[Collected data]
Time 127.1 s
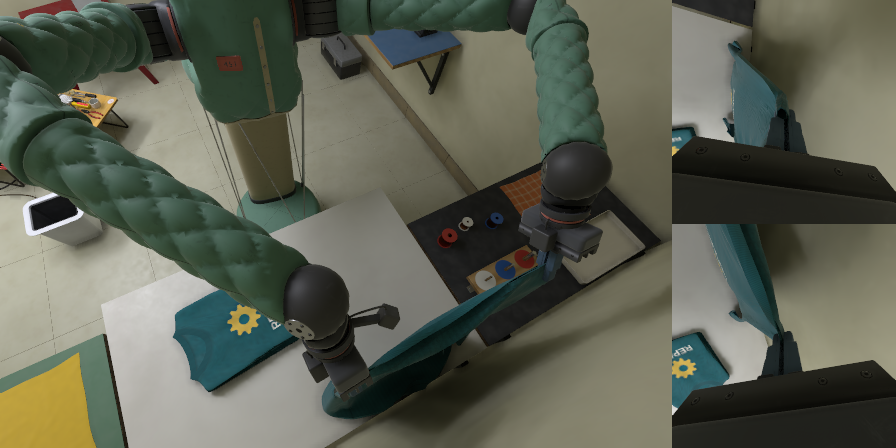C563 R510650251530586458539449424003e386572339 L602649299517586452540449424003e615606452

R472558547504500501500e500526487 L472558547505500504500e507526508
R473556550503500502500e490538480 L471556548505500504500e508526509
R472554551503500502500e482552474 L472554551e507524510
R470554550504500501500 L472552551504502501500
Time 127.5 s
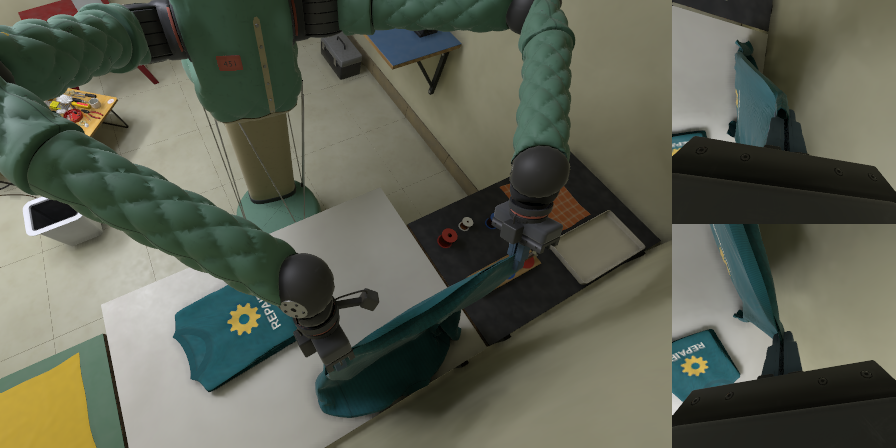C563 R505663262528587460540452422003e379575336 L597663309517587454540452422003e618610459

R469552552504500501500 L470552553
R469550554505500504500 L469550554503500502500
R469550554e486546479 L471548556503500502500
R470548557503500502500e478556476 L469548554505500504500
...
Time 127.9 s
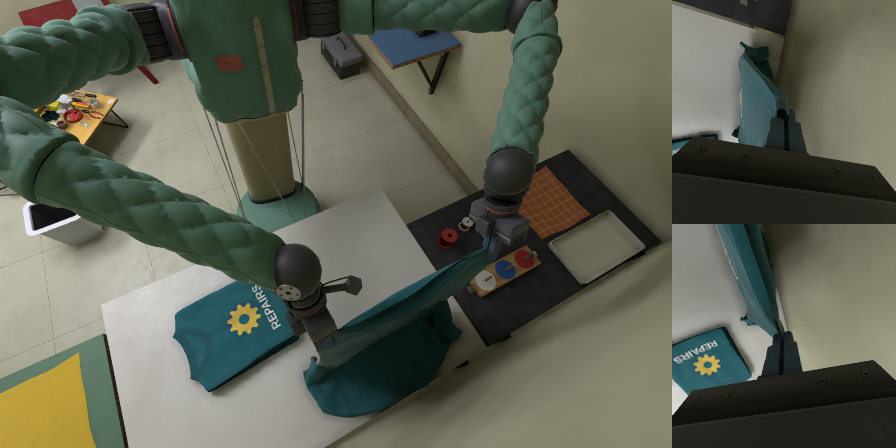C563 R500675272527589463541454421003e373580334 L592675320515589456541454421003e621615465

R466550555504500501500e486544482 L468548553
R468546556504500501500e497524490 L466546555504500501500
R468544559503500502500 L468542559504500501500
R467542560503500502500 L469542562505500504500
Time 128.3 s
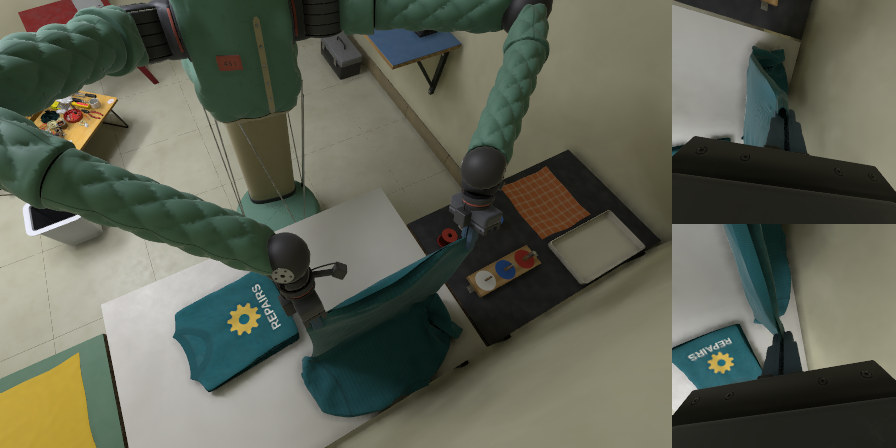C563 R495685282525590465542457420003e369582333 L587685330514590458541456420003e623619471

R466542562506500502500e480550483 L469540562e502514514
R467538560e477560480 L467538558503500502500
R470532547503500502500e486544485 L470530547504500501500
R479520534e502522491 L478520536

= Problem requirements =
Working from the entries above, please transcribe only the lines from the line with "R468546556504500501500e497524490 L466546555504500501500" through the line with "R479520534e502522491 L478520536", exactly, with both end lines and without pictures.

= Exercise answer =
R468546556504500501500e497524490 L466546555504500501500
R468544559503500502500 L468542559504500501500
R467542560503500502500 L469542562505500504500
Time 128.3 s
C563 R495685282525590465542457420003e369582333 L587685330514590458541456420003e623619471

R466542562506500502500e480550483 L469540562e502514514
R467538560e477560480 L467538558503500502500
R470532547503500502500e486544485 L470530547504500501500
R479520534e502522491 L478520536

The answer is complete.